Now, there are two ways that I know of to obtain the series representation of cosine: the obvious one is Taylor expansion, which obviously requires knowledge of all the derivatives, the other one is to prove the following statement:

If there exists two functions $f$ and $g$ such that $f'=g$ and $g'=-f$, then they are unique.

Then you have to kind of get out of the hat the series representations and show that they respect the conditions listed above, which only involves deriving polynomials. Nonetheless, it seems to me that you still have to know the derivatives of sin and cos to then identify the two trigonometric functions with the series representations using their uniqueness.

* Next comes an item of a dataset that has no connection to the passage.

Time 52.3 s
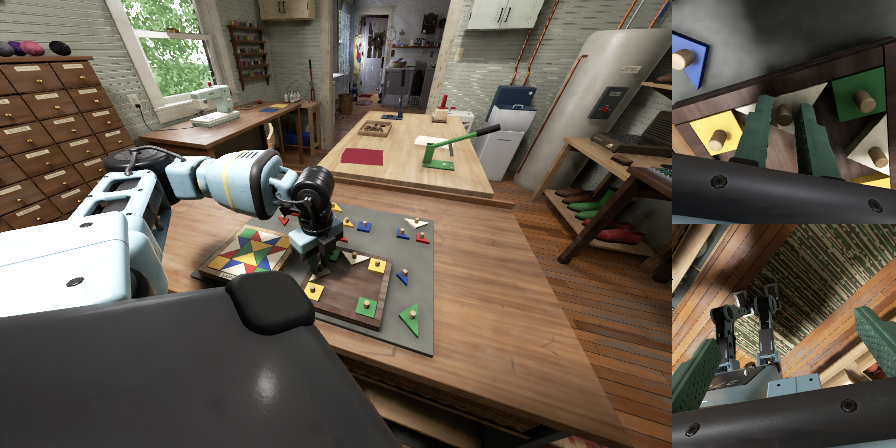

My question is: is there really a way to obtain the series representation for sin and cos without knowing the derivatives, thus getting rid of the circularity of the reasoning?

This question is by no means practical and it's just a curiosity of mine, I'm not interested in other ways to calculate the limit, which is trivial.

EDIT:

I don't think this is a duplicate, as I said in my comment if you read the question that is linked, you will notice that what the OP means by "circular reasoning" is something on proving the limit using formulas about the area of circles, which has nothing to do with my question about series representations.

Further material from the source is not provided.